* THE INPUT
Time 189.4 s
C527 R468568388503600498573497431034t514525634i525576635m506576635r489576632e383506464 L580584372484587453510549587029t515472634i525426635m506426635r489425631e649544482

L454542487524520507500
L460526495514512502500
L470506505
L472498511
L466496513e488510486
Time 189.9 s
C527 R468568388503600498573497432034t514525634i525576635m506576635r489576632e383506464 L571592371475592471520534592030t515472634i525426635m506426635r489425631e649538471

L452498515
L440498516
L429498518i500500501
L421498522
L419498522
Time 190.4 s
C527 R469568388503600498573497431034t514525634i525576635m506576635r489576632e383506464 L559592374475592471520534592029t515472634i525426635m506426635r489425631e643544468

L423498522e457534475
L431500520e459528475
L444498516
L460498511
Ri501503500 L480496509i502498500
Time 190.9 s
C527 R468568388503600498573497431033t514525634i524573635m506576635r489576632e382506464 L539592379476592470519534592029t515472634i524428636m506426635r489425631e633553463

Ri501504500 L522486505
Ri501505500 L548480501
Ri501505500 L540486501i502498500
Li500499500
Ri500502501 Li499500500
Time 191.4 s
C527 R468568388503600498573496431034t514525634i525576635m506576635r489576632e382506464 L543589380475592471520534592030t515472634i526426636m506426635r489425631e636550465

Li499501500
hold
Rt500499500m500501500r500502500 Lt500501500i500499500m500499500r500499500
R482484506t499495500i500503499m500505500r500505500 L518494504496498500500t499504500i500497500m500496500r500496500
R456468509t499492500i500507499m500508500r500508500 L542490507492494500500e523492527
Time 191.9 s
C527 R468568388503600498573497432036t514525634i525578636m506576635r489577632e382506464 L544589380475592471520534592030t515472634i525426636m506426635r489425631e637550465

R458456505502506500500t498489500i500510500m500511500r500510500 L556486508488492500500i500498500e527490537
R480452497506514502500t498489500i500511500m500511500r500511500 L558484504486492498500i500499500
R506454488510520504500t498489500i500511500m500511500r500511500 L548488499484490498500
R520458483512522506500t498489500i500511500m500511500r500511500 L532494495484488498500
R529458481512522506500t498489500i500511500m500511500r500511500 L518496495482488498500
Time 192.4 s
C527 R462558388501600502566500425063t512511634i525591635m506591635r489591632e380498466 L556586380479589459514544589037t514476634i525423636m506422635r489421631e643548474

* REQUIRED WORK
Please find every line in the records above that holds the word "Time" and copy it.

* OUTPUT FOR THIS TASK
Time 189.4 s
Time 189.9 s
Time 190.4 s
Time 190.9 s
Time 191.4 s
Time 191.9 s
Time 192.4 s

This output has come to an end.